HKS Designs Loews Hotel as Part of Texas Live!

The 13-story hotel is part of a new complex featuring retail, dining and a new ballpark

Smack between Dallas and Forth Worth is Arlington, Texas—a sports lover’s haven. It’s where the Dallas Cowboys football team and the Texas Rangers baseball team call home. And it’s also the site of a grand project called Texas Live!, which includes a 13-story Loews Hotel with 300 rooms, numerous restaurants, retail and entertainment venues, all adjacent to the new Rangers stadium set to open in 2020, Globe Life Field. Texas Live! is being developed by The Cordish Companies, and the hotel and stadium are being designed by global architecture leader HKS.

Among the large team of architects involved, Oliver Cox is the project architect for the hotel, a capacious, angular structure whose all-glass façade accommodates a sweeping view of the famous AT&T Field, where the Cowboys suit up on Sundays during football season. Oliver has been working on the project nearly since its inception, and as the architect ultimately responsible for ensuring the design has been followed and carried out by the dozens of contractors, subcontractors and consultants on the job, he’s familiar with the building in a way very few others are. On a project this complicated—there’s over 300,000 square feet of hotel space—one of the project architect’s main tasks is ensuring effective collaboration and coordination. That’s no simple task: “I review hundreds, if not thousands, of sheets of paper, going through and sifting and finding the various elements or changes, and making sure all the pieces and parts are in the correct place,” Oliver said. He makes sure all the building’s elements are in the right spot, have the right look and serve the correct function.

When Oliver says he reviews sheets of paper, he doesn’t mean real paper, of course. He means digital drawings. “I personally don’t like to have a lot of paper at my desk, or at least no more than I have to,” he said. “When it comes to actually doing markups, I like to do everything digitally.” To do that, he relies on Bluebeam Revu, the project efficiency and collaboration solution that allows for easy coordination on even the most complicated design and construction projects.

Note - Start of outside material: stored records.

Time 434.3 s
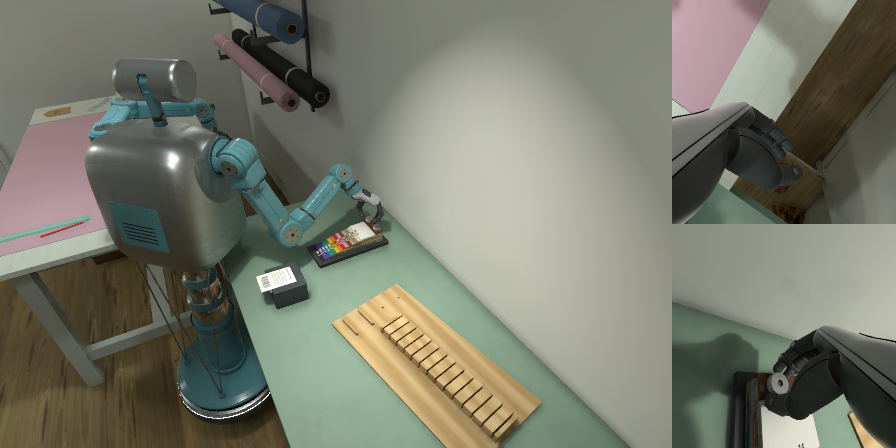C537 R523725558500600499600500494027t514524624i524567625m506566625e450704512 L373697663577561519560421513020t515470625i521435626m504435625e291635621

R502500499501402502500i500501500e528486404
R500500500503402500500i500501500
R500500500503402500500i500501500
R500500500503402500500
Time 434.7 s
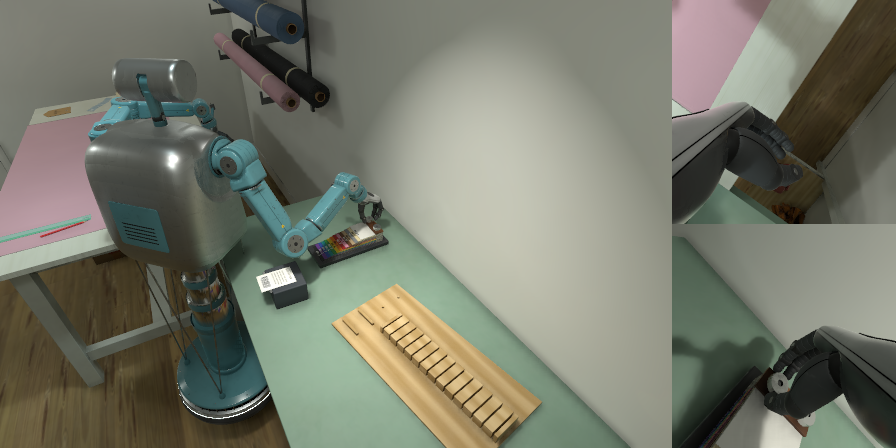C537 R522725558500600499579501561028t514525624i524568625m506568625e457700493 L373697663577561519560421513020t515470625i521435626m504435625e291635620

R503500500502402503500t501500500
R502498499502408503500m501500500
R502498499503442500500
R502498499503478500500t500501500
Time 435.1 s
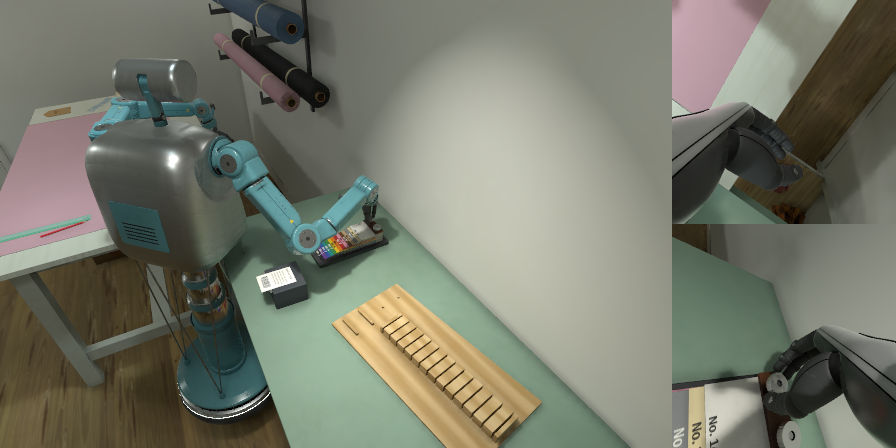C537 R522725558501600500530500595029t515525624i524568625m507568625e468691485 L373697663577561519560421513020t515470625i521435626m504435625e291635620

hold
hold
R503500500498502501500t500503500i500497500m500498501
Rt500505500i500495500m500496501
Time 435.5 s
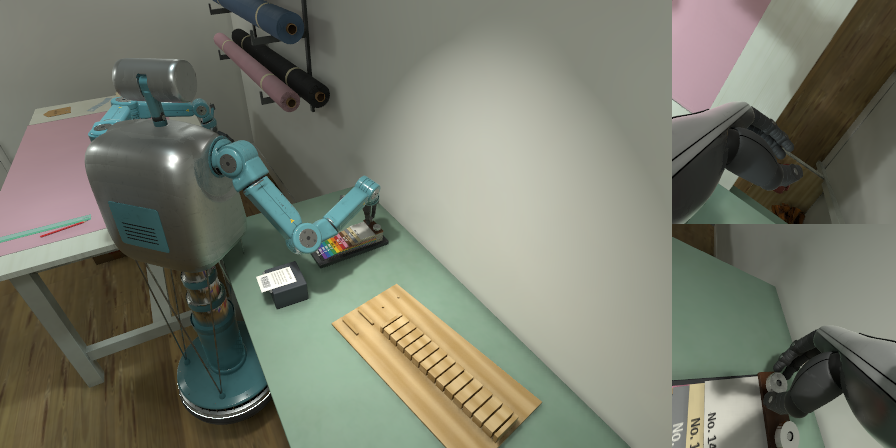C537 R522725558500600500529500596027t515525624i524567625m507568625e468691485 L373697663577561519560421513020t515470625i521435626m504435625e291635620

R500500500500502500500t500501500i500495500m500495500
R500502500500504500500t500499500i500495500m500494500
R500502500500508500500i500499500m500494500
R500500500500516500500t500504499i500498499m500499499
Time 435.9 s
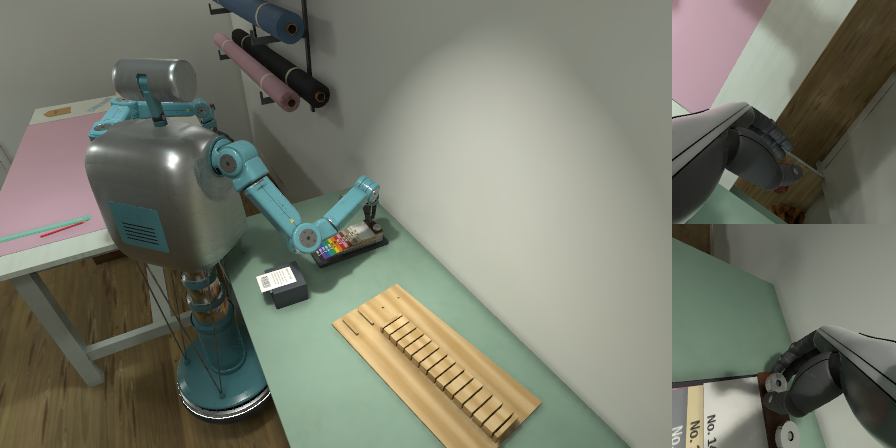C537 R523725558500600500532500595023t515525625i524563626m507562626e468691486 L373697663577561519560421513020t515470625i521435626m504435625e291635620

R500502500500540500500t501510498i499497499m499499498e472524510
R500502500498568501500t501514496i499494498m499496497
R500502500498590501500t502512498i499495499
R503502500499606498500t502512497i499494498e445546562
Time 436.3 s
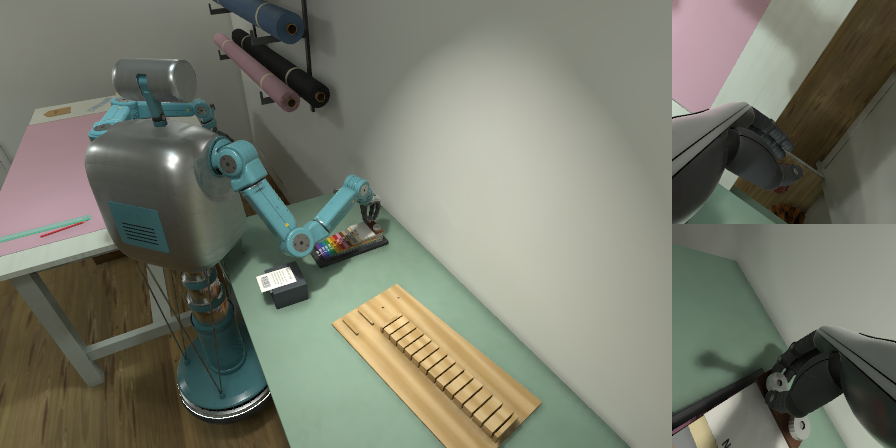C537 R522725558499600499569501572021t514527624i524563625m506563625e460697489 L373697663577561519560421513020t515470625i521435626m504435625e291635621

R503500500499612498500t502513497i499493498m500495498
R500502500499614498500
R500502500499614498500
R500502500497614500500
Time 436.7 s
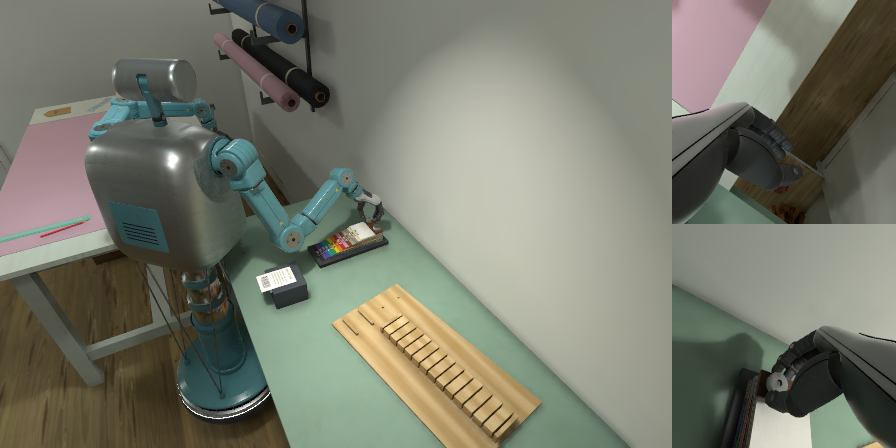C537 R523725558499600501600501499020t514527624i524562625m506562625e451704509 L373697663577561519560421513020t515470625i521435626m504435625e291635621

“All my work that I send out to all my consultants are pretty much exclusively done with Bluebeam,” Oliver noted. He frequently makes use of the compare documents feature: “I can kind of open them up side by side, and of course Bluebeam has that split-screen feature, and I will literally go through each individual markup to check and say did they do this? Yes. Go to the next one, did they do this? Yes.” That saves hours of time because he doesn’t have to search for differences, but can skip from markup to markup, and automatically see all changes. Whenever Oliver is dealing with a major package like this, there will be countless design iterations and alterations, and the architectural side needs to make sure drawings are up to date so that the people in the field are using the correct versions. “I kind of go through and check them all, and make sure that sets are aligned to what I marked up and sent out. It’s a pretty grueling process,” Oliver admitted. Revu makes it a little less grueling. And much more trackable. But Oliver is confident that his work on the $150 million Loews Hotel will pay off. And if you find yourself one day enjoying a drink at the beautiful outdoor hotel bar, taking in the view of the Cowboys’ stadium, getting ready for Rangers Opening Day, be thankful somebody sweated the details, so you don’t have to.